Daniel Frampton Mod 4 Cross Pollination Pitch

Pitch

Rosetta: a programming education app that uses machine learning & natural language processing to compare data from official language docs to provide comparisons between different default library functions and syntax to ease the process of learning new languages.

For example, I want to know what the Python function is works similarly to Ruby's .gsub String method; Rosetta looks for language similar to that of the description of Ruby's string method in the Python docs, and returns me the top five matches with a relevance rating. The ML and NLP might be helped along by some manual connections between similar libraries and concepts, and helped to learn by providing concrete known examples.

The app would begin by implementing Ruby-to-Python and, if time allows, Ruby-to-JavaScript. Different versions of a language can be compared by searching their respective docs, and there's the potential to search package libraries if the default library does not have a good match. If actual code is available, the server could have VMs available to actually run code snippets and do some meta-programming to return possible ways you could get the same outputs from the same inputs.

Reason

Learning second and third programming languages can be challenging because the methods you've become accustomed to having at your disposal are now named differently, function differently, or are simply do not have an analogous function in the other language.

Solutions can be found through a Google search, but they are typically StackOverflow or forum posts and are frequently difficult to rely upon because of version changes in the target language. Looking through the target language's documentation, while worthwhile, can be time-consuming and confusing because of terminology differences.

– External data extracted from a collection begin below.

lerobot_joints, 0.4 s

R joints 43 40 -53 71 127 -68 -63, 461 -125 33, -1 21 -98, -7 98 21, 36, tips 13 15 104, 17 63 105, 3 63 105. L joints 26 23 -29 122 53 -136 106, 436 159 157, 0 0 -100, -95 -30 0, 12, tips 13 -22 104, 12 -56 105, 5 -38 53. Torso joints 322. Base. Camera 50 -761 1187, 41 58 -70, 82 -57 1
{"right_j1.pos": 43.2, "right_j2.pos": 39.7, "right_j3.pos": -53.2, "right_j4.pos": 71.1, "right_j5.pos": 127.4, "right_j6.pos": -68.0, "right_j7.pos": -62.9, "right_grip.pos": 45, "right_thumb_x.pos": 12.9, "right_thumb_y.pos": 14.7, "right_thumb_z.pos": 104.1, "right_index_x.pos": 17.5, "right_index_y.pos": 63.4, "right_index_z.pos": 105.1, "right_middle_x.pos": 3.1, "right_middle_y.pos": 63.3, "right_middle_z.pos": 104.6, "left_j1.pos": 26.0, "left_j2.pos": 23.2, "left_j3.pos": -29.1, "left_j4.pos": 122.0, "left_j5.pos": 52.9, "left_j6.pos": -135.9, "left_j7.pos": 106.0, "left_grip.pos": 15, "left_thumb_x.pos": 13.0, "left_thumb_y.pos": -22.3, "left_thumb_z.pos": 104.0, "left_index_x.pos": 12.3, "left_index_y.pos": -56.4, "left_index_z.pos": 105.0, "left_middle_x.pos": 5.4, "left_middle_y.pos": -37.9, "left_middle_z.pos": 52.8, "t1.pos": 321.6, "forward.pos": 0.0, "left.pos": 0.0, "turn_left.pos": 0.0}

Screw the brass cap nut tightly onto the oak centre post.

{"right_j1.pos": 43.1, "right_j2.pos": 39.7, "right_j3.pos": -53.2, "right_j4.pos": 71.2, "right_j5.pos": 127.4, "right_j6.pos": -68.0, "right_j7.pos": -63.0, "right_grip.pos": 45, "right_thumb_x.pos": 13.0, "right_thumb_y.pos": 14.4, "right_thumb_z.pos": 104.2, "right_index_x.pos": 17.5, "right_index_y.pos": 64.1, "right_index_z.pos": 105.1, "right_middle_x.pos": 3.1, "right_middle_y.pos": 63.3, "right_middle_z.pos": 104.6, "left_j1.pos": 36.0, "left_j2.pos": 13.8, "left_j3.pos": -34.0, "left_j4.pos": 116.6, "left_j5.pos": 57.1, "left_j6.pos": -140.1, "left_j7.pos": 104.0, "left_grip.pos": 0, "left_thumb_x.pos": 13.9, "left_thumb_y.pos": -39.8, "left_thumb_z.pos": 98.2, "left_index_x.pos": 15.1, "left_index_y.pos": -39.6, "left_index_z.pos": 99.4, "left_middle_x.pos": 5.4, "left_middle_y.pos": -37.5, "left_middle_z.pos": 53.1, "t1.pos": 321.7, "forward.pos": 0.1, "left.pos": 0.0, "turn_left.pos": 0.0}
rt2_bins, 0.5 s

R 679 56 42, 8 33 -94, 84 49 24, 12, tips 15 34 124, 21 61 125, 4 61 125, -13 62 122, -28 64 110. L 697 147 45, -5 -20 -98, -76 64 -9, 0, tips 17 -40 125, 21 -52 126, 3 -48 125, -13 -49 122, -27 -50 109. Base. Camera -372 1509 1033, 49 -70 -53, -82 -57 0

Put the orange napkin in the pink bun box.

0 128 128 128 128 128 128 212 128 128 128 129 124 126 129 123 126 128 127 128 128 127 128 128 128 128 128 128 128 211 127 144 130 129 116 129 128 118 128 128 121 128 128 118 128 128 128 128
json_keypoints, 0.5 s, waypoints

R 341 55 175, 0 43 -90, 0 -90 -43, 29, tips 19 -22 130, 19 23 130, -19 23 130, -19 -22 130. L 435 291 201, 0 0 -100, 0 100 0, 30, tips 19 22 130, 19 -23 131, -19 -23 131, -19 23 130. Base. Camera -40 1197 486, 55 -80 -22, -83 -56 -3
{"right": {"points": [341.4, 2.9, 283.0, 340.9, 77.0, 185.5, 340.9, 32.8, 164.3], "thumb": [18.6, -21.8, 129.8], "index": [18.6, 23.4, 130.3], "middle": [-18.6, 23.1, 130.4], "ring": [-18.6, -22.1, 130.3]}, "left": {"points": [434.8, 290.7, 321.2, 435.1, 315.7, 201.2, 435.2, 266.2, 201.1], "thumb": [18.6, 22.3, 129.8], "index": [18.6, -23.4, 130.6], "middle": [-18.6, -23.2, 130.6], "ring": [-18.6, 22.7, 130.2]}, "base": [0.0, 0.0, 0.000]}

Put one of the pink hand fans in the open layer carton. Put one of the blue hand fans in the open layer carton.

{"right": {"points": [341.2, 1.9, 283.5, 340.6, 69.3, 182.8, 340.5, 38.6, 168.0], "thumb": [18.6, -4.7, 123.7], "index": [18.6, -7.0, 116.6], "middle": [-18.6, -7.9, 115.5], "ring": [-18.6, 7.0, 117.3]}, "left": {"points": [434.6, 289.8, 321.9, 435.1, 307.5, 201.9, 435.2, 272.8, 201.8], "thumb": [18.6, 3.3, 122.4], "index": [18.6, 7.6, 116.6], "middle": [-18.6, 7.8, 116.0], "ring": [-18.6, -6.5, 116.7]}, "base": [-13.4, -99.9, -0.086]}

Having a central tool to reference which automates these comparisons across multiple languages and versions would streamline the learning process for newcomers and be a helpful reference for experienced developers.

Tech Stack

Python would be used for the back-end service because of its suitability for machine learning tasks, along with these libraries:

  • Flask for overall app framework.
  • Beautiful Soup and Selenium (and possibly Scrapy) for parsing the documentation websites.
  • SpaCy or PyText/PyTorch for NLP and machine learning.
  • MongoDB, PyMongo and MongoEngine for database interactions and result caching.
  • Flask-GraphQL and Graphene-Mongo to serve GraphQL endpoint.

React and Redux would be used for in front-end service to develop a single-page web interface. Apollo Client would be used to send GraphQL queries to the Python back-end.

MVP

  1. On root "Search" page, user can enter or select a function from one language (at minimum, Ruby) and select a target language (at minimum, Python) and target version (most recent stable, by default) and receive 5 search results from the docs of that language and version thought to be comparable by NLP/ML system, with sample description and sample code displayed for each and ranked by a relevance rating.

  2. When "Compare" button is clicked next to a search result, user can view the documentation side-by-side and see samples of the syntax for both languages' functions/keywords, links to open interactive REPL sessions to experiment with the functions, and a copy-to-clipboard button which allows the user to copy a template version of the target language's function.

  3. User can browse "Dictionary" directory of all classes/methods for a particular language (at minimum, Ruby) alongside the cached top search result for each method in a target language (at minimum, Python), which can be clicked to open the comparison view described in feature 2.

Instructor Feedback

To get started on the project, both for your pitch and for your MVP, we'd like to caution you not to bite off more than you can chew. We'd like to start you out by limiting the number of languages, say just Ruby and JavaScript to get started, and to limit yourself to only a single version of each language (say Ruby 2.5 and JS ES6), and to further limit you to only scraping the docs for, say, Array functions.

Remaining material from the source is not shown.